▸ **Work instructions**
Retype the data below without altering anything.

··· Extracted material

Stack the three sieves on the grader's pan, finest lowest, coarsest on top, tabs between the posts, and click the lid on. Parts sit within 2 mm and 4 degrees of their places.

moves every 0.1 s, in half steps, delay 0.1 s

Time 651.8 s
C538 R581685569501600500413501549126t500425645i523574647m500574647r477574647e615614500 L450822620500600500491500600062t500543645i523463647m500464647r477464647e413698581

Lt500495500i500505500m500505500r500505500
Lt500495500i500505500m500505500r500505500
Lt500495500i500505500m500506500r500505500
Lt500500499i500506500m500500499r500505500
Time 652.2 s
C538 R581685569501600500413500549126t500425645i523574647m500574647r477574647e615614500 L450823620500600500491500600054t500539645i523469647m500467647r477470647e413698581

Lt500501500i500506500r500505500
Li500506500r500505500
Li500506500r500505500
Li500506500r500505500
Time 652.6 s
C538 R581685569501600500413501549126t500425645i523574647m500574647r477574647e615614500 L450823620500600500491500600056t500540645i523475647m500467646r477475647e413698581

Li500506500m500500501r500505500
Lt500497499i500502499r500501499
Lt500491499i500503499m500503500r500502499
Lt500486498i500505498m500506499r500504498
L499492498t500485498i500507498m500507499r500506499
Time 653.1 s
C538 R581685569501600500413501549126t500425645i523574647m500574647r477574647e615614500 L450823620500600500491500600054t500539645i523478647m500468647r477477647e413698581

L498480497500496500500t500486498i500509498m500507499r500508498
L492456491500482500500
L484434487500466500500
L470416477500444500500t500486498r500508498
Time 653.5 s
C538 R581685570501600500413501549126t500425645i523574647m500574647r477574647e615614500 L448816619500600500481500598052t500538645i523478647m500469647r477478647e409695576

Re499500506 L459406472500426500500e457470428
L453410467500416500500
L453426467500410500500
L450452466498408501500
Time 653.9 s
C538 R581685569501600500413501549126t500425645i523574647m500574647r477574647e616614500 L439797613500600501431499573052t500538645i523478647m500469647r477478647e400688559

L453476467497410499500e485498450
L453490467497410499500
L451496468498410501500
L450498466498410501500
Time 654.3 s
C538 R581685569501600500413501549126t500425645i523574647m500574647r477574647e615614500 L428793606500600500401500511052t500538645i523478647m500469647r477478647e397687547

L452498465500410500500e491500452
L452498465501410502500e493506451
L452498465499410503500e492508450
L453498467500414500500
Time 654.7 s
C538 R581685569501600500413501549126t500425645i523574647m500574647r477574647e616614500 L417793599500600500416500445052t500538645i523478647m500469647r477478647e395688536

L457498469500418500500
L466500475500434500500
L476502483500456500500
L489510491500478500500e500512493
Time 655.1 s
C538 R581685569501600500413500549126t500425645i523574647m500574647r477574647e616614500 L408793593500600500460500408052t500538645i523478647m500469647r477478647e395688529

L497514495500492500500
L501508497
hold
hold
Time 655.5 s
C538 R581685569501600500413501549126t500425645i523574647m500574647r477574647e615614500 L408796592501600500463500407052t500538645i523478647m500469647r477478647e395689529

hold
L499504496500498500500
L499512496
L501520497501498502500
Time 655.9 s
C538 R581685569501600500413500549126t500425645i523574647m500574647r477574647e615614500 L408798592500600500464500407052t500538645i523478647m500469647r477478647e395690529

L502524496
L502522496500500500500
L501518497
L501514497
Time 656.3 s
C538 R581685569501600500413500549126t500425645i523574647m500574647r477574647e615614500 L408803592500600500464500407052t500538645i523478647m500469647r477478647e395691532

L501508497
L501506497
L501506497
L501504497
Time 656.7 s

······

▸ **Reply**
Stack the three sieves on the grader's pan, finest lowest, coarsest on top, tabs between the posts, and click the lid on. Parts sit within 2 mm and 4 degrees of their places.

moves every 0.1 s, in half steps, delay 0.1 s

Time 651.8 s
C538 R581685569501600500413501549126t500425645i523574647m500574647r477574647e615614500 L450822620500600500491500600062t500543645i523463647m500464647r477464647e413698581

Lt500495500i500505500m500505500r500505500
Lt500495500i500505500m500505500r500505500
Lt500495500i500505500m500506500r500505500
Lt500500499i500506500m500500499r500505500
Time 652.2 s
C538 R581685569501600500413500549126t500425645i523574647m500574647r477574647e615614500 L450823620500600500491500600054t500539645i523469647m500467647r477470647e413698581

Lt500501500i500506500r500505500
Li500506500r500505500
Li500506500r500505500
Li500506500r500505500
Time 652.6 s
C538 R581685569501600500413501549126t500425645i523574647m500574647r477574647e615614500 L450823620500600500491500600056t500540645i523475647m500467646r477475647e413698581

Li500506500m500500501r500505500
Lt500497499i500502499r500501499
Lt500491499i500503499m500503500r500502499
Lt500486498i500505498m500506499r500504498
L499492498t500485498i500507498m500507499r500506499
Time 653.1 s
C538 R581685569501600500413501549126t500425645i523574647m500574647r477574647e615614500 L450823620500600500491500600054t500539645i523478647m500468647r477477647e413698581

L498480497500496500500t500486498i500509498m500507499r500508498
L492456491500482500500
L484434487500466500500
L470416477500444500500t500486498r500508498
Time 653.5 s
C538 R581685570501600500413501549126t500425645i523574647m500574647r477574647e615614500 L448816619500600500481500598052t500538645i523478647m500469647r477478647e409695576

Re499500506 L459406472500426500500e457470428
L453410467500416500500
L453426467500410500500
L450452466498408501500
Time 653.9 s
C538 R581685569501600500413501549126t500425645i523574647m500574647r477574647e616614500 L439797613500600501431499573052t500538645i523478647m500469647r477478647e400688559

L453476467497410499500e485498450
L453490467497410499500
L451496468498410501500
L450498466498410501500
Time 654.3 s
C538 R581685569501600500413501549126t500425645i523574647m500574647r477574647e615614500 L428793606500600500401500511052t500538645i523478647m500469647r477478647e397687547

L452498465500410500500e491500452
L452498465501410502500e493506451
L452498465499410503500e492508450
L453498467500414500500
Time 654.7 s
C538 R581685569501600500413501549126t500425645i523574647m500574647r477574647e616614500 L417793599500600500416500445052t500538645i523478647m500469647r477478647e395688536

L457498469500418500500
L466500475500434500500
L476502483500456500500
L489510491500478500500e500512493
Time 655.1 s
C538 R581685569501600500413500549126t500425645i523574647m500574647r477574647e616614500 L408793593500600500460500408052t500538645i523478647m500469647r477478647e395688529

L497514495500492500500
L501508497
hold
hold
Time 655.5 s
C538 R581685569501600500413501549126t500425645i523574647m500574647r477574647e615614500 L408796592501600500463500407052t500538645i523478647m500469647r477478647e395689529

hold
L499504496500498500500
L499512496
L501520497501498502500
Time 655.9 s
C538 R581685569501600500413500549126t500425645i523574647m500574647r477574647e615614500 L408798592500600500464500407052t500538645i523478647m500469647r477478647e395690529

L502524496
L502522496500500500500
L501518497
L501514497
Time 656.3 s
C538 R581685569501600500413500549126t500425645i523574647m500574647r477574647e615614500 L408803592500600500464500407052t500538645i523478647m500469647r477478647e395691532

L501508497
L501506497
L501506497
L501504497
Time 656.7 s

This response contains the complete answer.